Duty of good faith implied in ‘relational' contract
BRISTOL GROUNDSCHOOL v INTELLIGENT DATA CAPTURE [2014]
The High Court ruled on a claim concerning a contractual relationship involving the supply and ongoing updating of online training materials under which one of the parties alleged there had been a breach of an implied duty of good faith.
An overriding duty of ‘good faith’ between contracting parties is a concept imposed by law in many continental European jurisdictions but not one which is generally implied under English law (at least not in those terms). However, the English Courts seem to be accepting the application of ‘good faith’ principles on a much more regular basis particularly in the context of so called ‘relational’ contracts..
Facts:
- Bristol Groundschool (B) provides specialist training to commercial pilots and Intelligent Data Capture (IDC) supplied online versions of training materials to B. B sued IDC for breach of contract and copyright infringement in relation to the artwork in the training materials it supplied.
- IDC counterclaimed that B had infringed its copyright by downloading IDC’s materials secretly and that this was a breach of an implied duty of good faith.
Decision:
- In relation to IDC’s counterclaim, the judge agreed that this was a ‘relational’ contract of the type referred to in Yam Seng v ITC [2013] in which a duty of good faith was implied. In that case, the Court commented that some commercial contracts involving a longer term relationship and ‘substantial commitment’ will require a higher degree of communication, cooperation and predictable performance based on mutual trust, which are implicit in the parties' understanding of what they would each give and receive, and are necessary to give so-called ‘business efficacy’ to the arrangements (ie because otherwise the arrangements would not make sense without them). Such ‘relational’ contracts might include joint venture agreements, franchise agreements and long-term distributorship agreements. Here, the contractual arrangement did involve elements of joint publishing and joint marketing of the training materials concerned even though this was primarily a customer/supplier relationship.

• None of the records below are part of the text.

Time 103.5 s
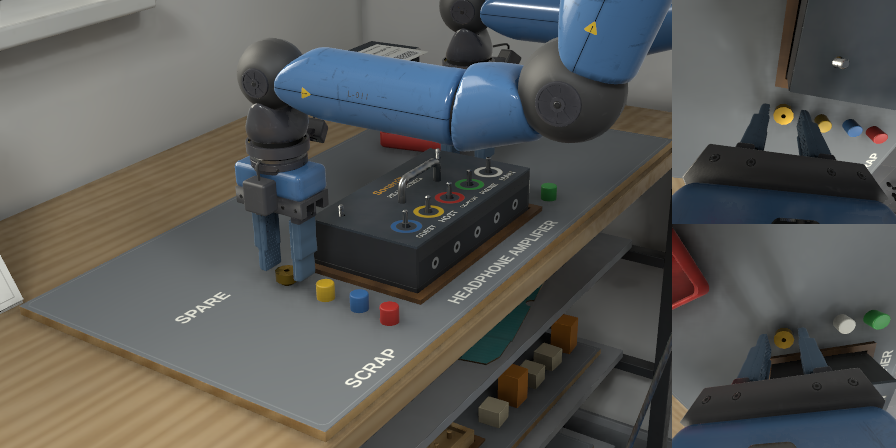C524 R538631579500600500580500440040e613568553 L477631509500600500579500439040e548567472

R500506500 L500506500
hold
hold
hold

- The Court went on to explain that good faith extends beyond, but at the very least includes, the requirement of honesty. The relevant test is that of conduct that would be regarded as ‘commercially unacceptable’ by reasonable and honest people in the particular context involved.

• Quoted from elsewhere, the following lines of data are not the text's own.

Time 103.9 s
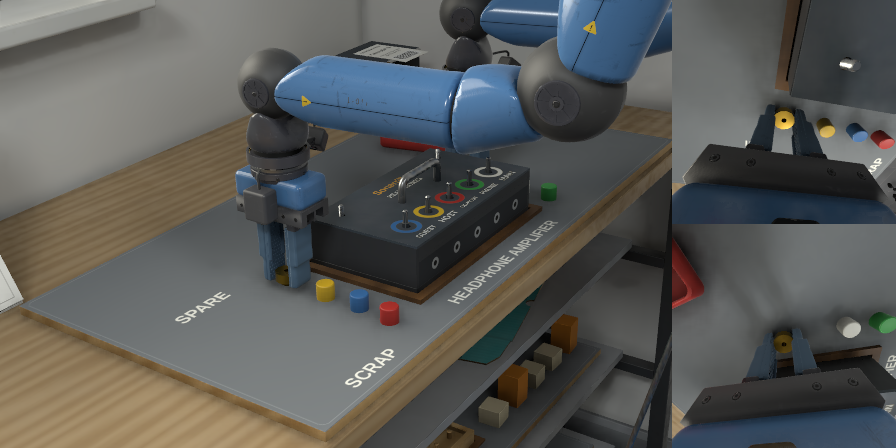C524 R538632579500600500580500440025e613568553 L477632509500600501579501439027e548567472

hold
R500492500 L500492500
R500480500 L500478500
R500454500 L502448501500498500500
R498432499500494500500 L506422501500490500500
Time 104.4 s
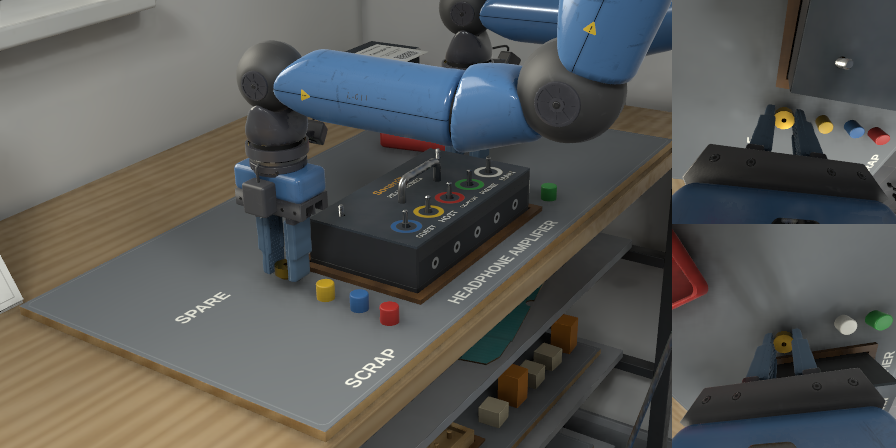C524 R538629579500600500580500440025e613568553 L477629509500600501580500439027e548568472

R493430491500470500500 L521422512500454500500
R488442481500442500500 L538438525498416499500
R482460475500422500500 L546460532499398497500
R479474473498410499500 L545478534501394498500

- The judge found that a duty of good faith could be implied. The Court held that B’s conduct was ‘commercially unacceptable’ and therefore a breach of this implied duty. However, partly because of certain extenuating factors, the conduct was, somewhat surprisingly perhaps, not regarded as "[striking] at the heart of the trust which is vital to any long-term commercial relationship” and therefore did not amount to repudiatory breaches entitling IDC to terminate.
Points to note:
- The Court confirmed that in its view this was a form of ‘relational’ contract and implied a duty of good faith. One clear similarity between this and the Yam Seng case was that this was essentially a relationship between two key individuals, albeit trading through corporate vehicles.
- The exact circumstances in which a duty of good faith may be implied and the precise extent of that duty still appear to be uncertain. This is an issue which will undoubtedly continue to feature prominently in the law reports for some time. The judges appear uncertain as to exactly how far to go with this area of unfamiliar ‘new’ law.